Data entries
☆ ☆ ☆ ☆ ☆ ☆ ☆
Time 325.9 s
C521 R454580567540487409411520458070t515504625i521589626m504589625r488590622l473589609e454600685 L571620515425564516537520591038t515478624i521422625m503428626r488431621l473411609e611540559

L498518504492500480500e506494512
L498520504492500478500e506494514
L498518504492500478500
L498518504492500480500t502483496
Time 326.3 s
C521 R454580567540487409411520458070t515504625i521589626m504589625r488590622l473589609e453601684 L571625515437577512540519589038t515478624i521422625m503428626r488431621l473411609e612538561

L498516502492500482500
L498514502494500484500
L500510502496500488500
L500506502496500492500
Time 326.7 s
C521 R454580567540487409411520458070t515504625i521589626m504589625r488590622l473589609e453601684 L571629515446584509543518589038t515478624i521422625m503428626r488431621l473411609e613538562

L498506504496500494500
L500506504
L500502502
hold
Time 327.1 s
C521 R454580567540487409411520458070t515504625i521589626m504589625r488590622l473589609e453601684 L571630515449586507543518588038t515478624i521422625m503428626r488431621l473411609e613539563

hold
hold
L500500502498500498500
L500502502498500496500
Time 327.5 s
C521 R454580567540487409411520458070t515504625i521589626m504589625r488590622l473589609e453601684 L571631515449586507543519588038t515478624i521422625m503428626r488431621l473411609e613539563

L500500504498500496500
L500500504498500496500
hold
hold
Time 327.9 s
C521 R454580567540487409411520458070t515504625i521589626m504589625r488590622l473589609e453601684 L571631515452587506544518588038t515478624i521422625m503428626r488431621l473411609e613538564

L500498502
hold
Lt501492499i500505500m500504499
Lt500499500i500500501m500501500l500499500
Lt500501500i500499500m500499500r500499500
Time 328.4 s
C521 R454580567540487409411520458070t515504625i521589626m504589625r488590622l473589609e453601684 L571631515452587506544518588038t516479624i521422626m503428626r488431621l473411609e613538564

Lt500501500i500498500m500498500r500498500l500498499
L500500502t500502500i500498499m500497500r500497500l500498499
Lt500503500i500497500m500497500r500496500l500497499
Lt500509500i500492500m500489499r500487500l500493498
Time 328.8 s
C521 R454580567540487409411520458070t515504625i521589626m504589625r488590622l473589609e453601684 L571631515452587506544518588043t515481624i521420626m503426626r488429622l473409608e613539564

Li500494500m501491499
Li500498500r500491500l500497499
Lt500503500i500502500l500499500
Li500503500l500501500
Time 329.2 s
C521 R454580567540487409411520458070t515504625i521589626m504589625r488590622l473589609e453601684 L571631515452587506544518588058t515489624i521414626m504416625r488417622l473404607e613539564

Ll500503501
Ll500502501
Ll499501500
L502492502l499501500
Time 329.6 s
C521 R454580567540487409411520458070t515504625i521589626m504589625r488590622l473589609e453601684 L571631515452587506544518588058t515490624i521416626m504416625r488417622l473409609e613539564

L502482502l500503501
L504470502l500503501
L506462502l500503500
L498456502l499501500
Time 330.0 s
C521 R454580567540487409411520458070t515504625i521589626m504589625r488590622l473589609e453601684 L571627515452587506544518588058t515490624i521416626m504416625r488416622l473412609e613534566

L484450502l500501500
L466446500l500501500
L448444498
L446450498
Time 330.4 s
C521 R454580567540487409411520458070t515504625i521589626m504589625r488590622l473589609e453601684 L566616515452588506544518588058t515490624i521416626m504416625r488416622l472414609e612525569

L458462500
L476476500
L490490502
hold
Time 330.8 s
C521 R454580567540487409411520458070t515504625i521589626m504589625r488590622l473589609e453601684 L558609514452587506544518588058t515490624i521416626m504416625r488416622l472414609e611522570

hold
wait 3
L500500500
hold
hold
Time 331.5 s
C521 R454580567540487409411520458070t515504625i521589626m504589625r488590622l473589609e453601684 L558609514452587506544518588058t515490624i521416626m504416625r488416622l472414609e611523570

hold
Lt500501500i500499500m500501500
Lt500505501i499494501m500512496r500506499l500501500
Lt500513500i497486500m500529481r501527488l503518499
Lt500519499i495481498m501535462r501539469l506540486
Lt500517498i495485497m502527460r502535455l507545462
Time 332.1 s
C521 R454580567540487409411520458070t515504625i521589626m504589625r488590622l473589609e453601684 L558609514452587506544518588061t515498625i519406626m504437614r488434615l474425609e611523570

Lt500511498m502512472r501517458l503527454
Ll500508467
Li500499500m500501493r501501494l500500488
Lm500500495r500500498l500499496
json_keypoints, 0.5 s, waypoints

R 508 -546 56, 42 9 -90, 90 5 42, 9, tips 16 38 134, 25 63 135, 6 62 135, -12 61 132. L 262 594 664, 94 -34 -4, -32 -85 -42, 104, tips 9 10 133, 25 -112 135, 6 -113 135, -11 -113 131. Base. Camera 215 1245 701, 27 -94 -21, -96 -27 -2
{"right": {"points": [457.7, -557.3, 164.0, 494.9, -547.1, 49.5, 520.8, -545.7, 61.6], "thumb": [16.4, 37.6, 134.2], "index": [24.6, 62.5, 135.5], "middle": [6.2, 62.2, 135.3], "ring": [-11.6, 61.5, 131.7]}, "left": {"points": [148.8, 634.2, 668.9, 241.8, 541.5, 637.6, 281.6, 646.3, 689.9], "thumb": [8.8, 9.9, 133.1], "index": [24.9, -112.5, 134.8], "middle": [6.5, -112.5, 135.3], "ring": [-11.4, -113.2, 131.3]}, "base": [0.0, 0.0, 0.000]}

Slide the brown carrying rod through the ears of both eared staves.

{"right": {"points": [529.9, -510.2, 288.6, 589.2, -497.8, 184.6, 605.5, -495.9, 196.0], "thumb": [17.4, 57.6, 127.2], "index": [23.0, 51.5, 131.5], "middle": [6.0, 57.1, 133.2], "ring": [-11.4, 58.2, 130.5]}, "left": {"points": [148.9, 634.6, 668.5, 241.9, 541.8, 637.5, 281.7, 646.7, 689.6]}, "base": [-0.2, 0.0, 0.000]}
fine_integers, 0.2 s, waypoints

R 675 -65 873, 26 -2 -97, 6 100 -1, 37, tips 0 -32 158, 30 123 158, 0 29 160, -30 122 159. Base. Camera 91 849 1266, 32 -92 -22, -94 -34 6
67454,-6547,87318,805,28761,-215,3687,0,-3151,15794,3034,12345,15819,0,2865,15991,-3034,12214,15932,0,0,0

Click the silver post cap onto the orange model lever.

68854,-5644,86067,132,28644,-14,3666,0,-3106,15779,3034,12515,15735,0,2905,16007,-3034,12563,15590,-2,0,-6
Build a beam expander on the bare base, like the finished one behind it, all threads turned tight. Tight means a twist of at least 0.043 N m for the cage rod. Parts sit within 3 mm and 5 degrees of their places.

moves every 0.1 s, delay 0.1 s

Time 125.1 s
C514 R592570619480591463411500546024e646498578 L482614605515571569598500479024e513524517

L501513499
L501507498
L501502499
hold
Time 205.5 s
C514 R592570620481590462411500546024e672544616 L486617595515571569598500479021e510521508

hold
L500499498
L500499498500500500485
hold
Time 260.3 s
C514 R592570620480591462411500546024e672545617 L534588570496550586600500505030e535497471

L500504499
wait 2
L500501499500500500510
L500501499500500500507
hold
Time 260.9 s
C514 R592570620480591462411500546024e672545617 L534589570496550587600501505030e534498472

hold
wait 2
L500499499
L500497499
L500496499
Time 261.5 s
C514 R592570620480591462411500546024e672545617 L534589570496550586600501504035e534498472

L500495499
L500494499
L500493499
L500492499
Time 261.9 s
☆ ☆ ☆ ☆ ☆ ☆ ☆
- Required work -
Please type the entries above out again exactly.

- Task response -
Time 325.9 s
C521 R454580567540487409411520458070t515504625i521589626m504589625r488590622l473589609e454600685 L571620515425564516537520591038t515478624i521422625m503428626r488431621l473411609e611540559

L498518504492500480500e506494512
L498520504492500478500e506494514
L498518504492500478500
L498518504492500480500t502483496
Time 326.3 s
C521 R454580567540487409411520458070t515504625i521589626m504589625r488590622l473589609e453601684 L571625515437577512540519589038t515478624i521422625m503428626r488431621l473411609e612538561

L498516502492500482500
L498514502494500484500
L500510502496500488500
L500506502496500492500
Time 326.7 s
C521 R454580567540487409411520458070t515504625i521589626m504589625r488590622l473589609e453601684 L571629515446584509543518589038t515478624i521422625m503428626r488431621l473411609e613538562

L498506504496500494500
L500506504
L500502502
hold
Time 327.1 s
C521 R454580567540487409411520458070t515504625i521589626m504589625r488590622l473589609e453601684 L571630515449586507543518588038t515478624i521422625m503428626r488431621l473411609e613539563

hold
hold
L500500502498500498500
L500502502498500496500
Time 327.5 s
C521 R454580567540487409411520458070t515504625i521589626m504589625r488590622l473589609e453601684 L571631515449586507543519588038t515478624i521422625m503428626r488431621l473411609e613539563

L500500504498500496500
L500500504498500496500
hold
hold
Time 327.9 s
C521 R454580567540487409411520458070t515504625i521589626m504589625r488590622l473589609e453601684 L571631515452587506544518588038t515478624i521422625m503428626r488431621l473411609e613538564

L500498502
hold
Lt501492499i500505500m500504499
Lt500499500i500500501m500501500l500499500
Lt500501500i500499500m500499500r500499500
Time 328.4 s
C521 R454580567540487409411520458070t515504625i521589626m504589625r488590622l473589609e453601684 L571631515452587506544518588038t516479624i521422626m503428626r488431621l473411609e613538564

Lt500501500i500498500m500498500r500498500l500498499
L500500502t500502500i500498499m500497500r500497500l500498499
Lt500503500i500497500m500497500r500496500l500497499
Lt500509500i500492500m500489499r500487500l500493498
Time 328.8 s
C521 R454580567540487409411520458070t515504625i521589626m504589625r488590622l473589609e453601684 L571631515452587506544518588043t515481624i521420626m503426626r488429622l473409608e613539564

Li500494500m501491499
Li500498500r500491500l500497499
Lt500503500i500502500l500499500
Li500503500l500501500
Time 329.2 s
C521 R454580567540487409411520458070t515504625i521589626m504589625r488590622l473589609e453601684 L571631515452587506544518588058t515489624i521414626m504416625r488417622l473404607e613539564

Ll500503501
Ll500502501
Ll499501500
L502492502l499501500
Time 329.6 s
C521 R454580567540487409411520458070t515504625i521589626m504589625r488590622l473589609e453601684 L571631515452587506544518588058t515490624i521416626m504416625r488417622l473409609e613539564

L502482502l500503501
L504470502l500503501
L506462502l500503500
L498456502l499501500
Time 330.0 s
C521 R454580567540487409411520458070t515504625i521589626m504589625r488590622l473589609e453601684 L571627515452587506544518588058t515490624i521416626m504416625r488416622l473412609e613534566

L484450502l500501500
L466446500l500501500
L448444498
L446450498
Time 330.4 s
C521 R454580567540487409411520458070t515504625i521589626m504589625r488590622l473589609e453601684 L566616515452588506544518588058t515490624i521416626m504416625r488416622l472414609e612525569

L458462500
L476476500
L490490502
hold
Time 330.8 s
C521 R454580567540487409411520458070t515504625i521589626m504589625r488590622l473589609e453601684 L558609514452587506544518588058t515490624i521416626m504416625r488416622l472414609e611522570

hold
wait 3
L500500500
hold
hold
Time 331.5 s
C521 R454580567540487409411520458070t515504625i521589626m504589625r488590622l473589609e453601684 L558609514452587506544518588058t515490624i521416626m504416625r488416622l472414609e611523570

hold
Lt500501500i500499500m500501500
Lt500505501i499494501m500512496r500506499l500501500
Lt500513500i497486500m500529481r501527488l503518499
Lt500519499i495481498m501535462r501539469l506540486
Lt500517498i495485497m502527460r502535455l507545462
Time 332.1 s
C521 R454580567540487409411520458070t515504625i521589626m504589625r488590622l473589609e453601684 L558609514452587506544518588061t515498625i519406626m504437614r488434615l474425609e611523570

Lt500511498m502512472r501517458l503527454
Ll500508467
Li500499500m500501493r501501494l500500488
Lm500500495r500500498l500499496
json_keypoints, 0.5 s, waypoints

R 508 -546 56, 42 9 -90, 90 5 42, 9, tips 16 38 134, 25 63 135, 6 62 135, -12 61 132. L 262 594 664, 94 -34 -4, -32 -85 -42, 104, tips 9 10 133, 25 -112 135, 6 -113 135, -11 -113 131. Base. Camera 215 1245 701, 27 -94 -21, -96 -27 -2
{"right": {"points": [457.7, -557.3, 164.0, 494.9, -547.1, 49.5, 520.8, -545.7, 61.6], "thumb": [16.4, 37.6, 134.2], "index": [24.6, 62.5, 135.5], "middle": [6.2, 62.2, 135.3], "ring": [-11.6, 61.5, 131.7]}, "left": {"points": [148.8, 634.2, 668.9, 241.8, 541.5, 637.6, 281.6, 646.3, 689.9], "thumb": [8.8, 9.9, 133.1], "index": [24.9, -112.5, 134.8], "middle": [6.5, -112.5, 135.3], "ring": [-11.4, -113.2, 131.3]}, "base": [0.0, 0.0, 0.000]}

Slide the brown carrying rod through the ears of both eared staves.

{"right": {"points": [529.9, -510.2, 288.6, 589.2, -497.8, 184.6, 605.5, -495.9, 196.0], "thumb": [17.4, 57.6, 127.2], "index": [23.0, 51.5, 131.5], "middle": [6.0, 57.1, 133.2], "ring": [-11.4, 58.2, 130.5]}, "left": {"points": [148.9, 634.6, 668.5, 241.9, 541.8, 637.5, 281.7, 646.7, 689.6]}, "base": [-0.2, 0.0, 0.000]}
fine_integers, 0.2 s, waypoints

R 675 -65 873, 26 -2 -97, 6 100 -1, 37, tips 0 -32 158, 30 123 158, 0 29 160, -30 122 159. Base. Camera 91 849 1266, 32 -92 -22, -94 -34 6
67454,-6547,87318,805,28761,-215,3687,0,-3151,15794,3034,12345,15819,0,2865,15991,-3034,12214,15932,0,0,0

Click the silver post cap onto the orange model lever.

68854,-5644,86067,132,28644,-14,3666,0,-3106,15779,3034,12515,15735,0,2905,16007,-3034,12563,15590,-2,0,-6
Build a beam expander on the bare base, like the finished one behind it, all threads turned tight. Tight means a twist of at least 0.043 N m for the cage rod. Parts sit within 3 mm and 5 degrees of their places.

moves every 0.1 s, delay 0.1 s

Time 125.1 s
C514 R592570619480591463411500546024e646498578 L482614605515571569598500479024e513524517

L501513499
L501507498
L501502499
hold
Time 205.5 s
C514 R592570620481590462411500546024e672544616 L486617595515571569598500479021e510521508

hold
L500499498
L500499498500500500485
hold
Time 260.3 s
C514 R592570620480591462411500546024e672545617 L534588570496550586600500505030e535497471

L500504499
wait 2
L500501499500500500510
L500501499500500500507
hold
Time 260.9 s
C514 R592570620480591462411500546024e672545617 L534589570496550587600501505030e534498472

hold
wait 2
L500499499
L500497499
L500496499
Time 261.5 s
C514 R592570620480591462411500546024e672545617 L534589570496550586600501504035e534498472

L500495499
L500494499
L500493499
L500492499
Time 261.9 s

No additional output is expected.